El punto más delicado será la introducción de la gamificación en aquellos elementos centrales del programa: la metodología didáctica, los contenidos técnicos o el feedback de eficacia que reciben los usuarios. Es decir, los orientados a la modificación de las conductas clave. En estos casos, ya que se ha constatado que el programa funciona, la gamificación deberá centrarse en acompañar, en lugar de sustituir, a lo que ya existe. Por ejemplo, con un grupo de trabajadores sanitarios a los que se les enseñase a realizar RCP mediante modelado (observan y luego imitan las acciones del monitor), se podría mejorar el recuerdo de las mecánicas, creando una dinámica de progresión de niveles basada en el éxito de la actividad. También es posible introducir obstáculos que aumenten progresivamente la dificultad y mantengan la atención del jugador mediante un sistema de “tablas de encuentros aleatorios”, similar al de los rpg tipo dungeon crawling. Otra posibilidad sería otorgar badges o niveles de reconocimiento según la mejora en la práctica o al número de prácticas extra realizadas fuera del tiempo del curso.

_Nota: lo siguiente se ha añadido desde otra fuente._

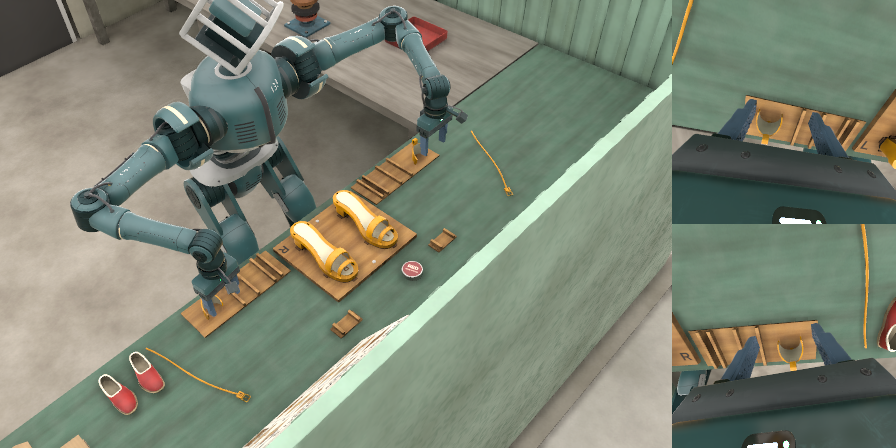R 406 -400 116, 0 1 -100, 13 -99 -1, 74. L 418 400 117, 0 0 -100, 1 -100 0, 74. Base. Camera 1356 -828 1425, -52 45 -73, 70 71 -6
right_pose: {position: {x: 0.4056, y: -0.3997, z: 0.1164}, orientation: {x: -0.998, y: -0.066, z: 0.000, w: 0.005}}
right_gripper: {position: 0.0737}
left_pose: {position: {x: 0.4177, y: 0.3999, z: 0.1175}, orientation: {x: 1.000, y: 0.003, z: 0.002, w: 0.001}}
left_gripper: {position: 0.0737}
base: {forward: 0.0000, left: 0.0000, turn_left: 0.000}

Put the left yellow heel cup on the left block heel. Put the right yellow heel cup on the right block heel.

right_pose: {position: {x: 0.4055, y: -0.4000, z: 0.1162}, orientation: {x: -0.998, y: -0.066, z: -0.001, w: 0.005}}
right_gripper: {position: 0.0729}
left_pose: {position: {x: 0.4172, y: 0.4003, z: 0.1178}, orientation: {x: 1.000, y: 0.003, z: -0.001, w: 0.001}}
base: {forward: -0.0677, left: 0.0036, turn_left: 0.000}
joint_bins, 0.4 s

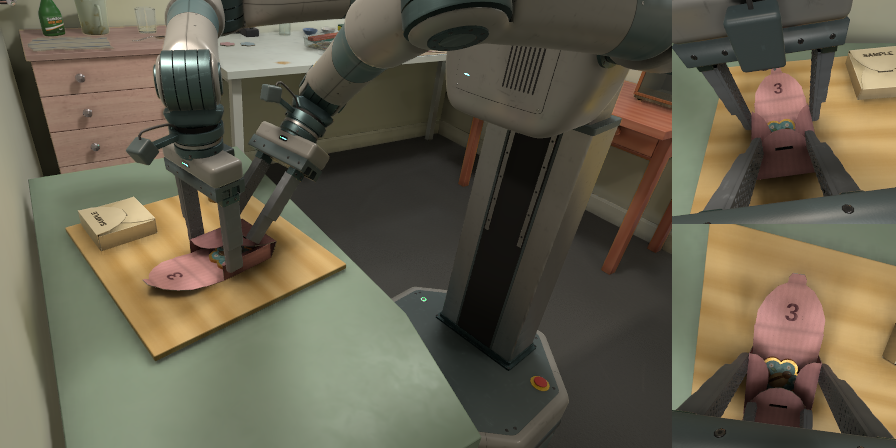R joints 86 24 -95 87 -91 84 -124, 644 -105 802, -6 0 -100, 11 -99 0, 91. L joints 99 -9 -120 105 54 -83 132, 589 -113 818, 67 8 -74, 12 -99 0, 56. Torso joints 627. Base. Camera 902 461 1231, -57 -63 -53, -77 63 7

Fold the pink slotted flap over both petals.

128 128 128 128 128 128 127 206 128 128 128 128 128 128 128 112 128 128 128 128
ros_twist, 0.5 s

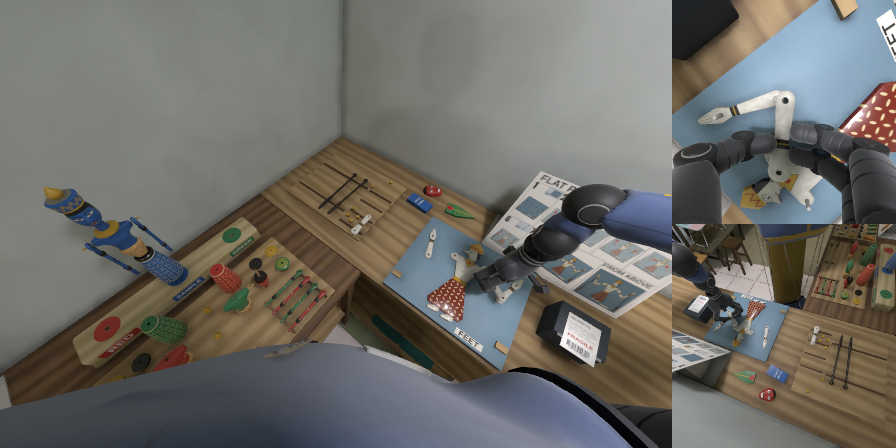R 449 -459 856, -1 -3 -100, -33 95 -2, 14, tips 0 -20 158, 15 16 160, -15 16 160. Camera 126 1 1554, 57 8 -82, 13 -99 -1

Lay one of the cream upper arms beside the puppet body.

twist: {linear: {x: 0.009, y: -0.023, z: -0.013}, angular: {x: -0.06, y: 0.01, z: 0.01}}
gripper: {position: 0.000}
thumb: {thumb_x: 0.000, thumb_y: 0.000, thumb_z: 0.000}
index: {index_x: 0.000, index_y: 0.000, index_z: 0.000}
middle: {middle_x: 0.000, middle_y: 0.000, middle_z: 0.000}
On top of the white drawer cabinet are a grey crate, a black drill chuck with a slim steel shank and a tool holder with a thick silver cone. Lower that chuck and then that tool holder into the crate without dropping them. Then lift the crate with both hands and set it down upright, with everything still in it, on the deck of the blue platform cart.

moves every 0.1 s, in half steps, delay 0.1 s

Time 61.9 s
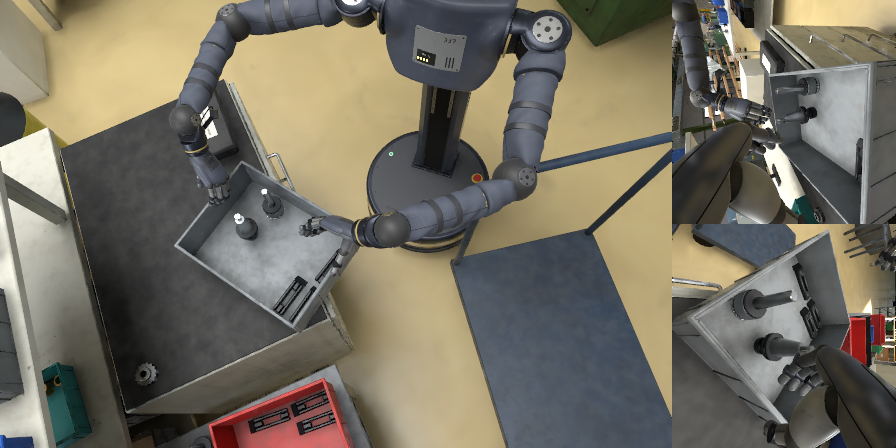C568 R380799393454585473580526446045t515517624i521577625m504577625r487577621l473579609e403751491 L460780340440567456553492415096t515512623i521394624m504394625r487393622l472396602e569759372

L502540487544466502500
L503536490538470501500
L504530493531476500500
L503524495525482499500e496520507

En todo caso, la recomendación general de evitar la introducción de más elementos de los necesarios ha de tomarse aún más en cuenta en el caso de proyectos en su tercera fase. Y recordemos que las estructuras que ya existan y funcionen no han de tocarse. En el caso anterior, aprendizaje vicario + práctica + feedback inmediato, por ejemplo, no cambiaremos el feedback inmediato por uno diferido al final de la sesión. Tampoco introduciremos criterios de acceso a un número diferente de prácticas según el rendimiento (“acceso a niveles de juego”), si es esencial que todos practiquen el suficiente número de veces.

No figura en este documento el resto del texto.